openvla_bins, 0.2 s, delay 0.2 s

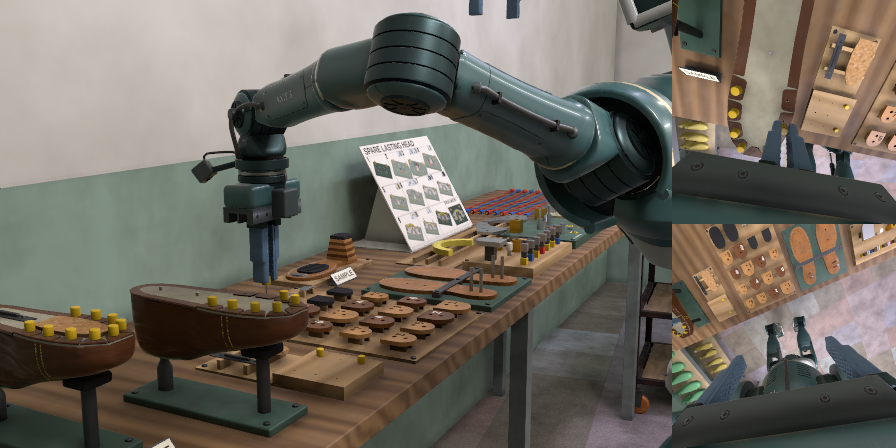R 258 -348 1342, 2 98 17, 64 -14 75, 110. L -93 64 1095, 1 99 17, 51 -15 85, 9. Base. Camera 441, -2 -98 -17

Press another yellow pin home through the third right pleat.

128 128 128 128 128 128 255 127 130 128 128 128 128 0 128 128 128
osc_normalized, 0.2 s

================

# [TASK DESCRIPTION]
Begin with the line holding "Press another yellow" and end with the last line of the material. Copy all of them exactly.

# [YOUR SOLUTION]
Press another yellow pin home through the third right pleat.

128 128 128 128 128 128 255 127 130 128 128 128 128 0 128 128 128
osc_normalized, 0.2 s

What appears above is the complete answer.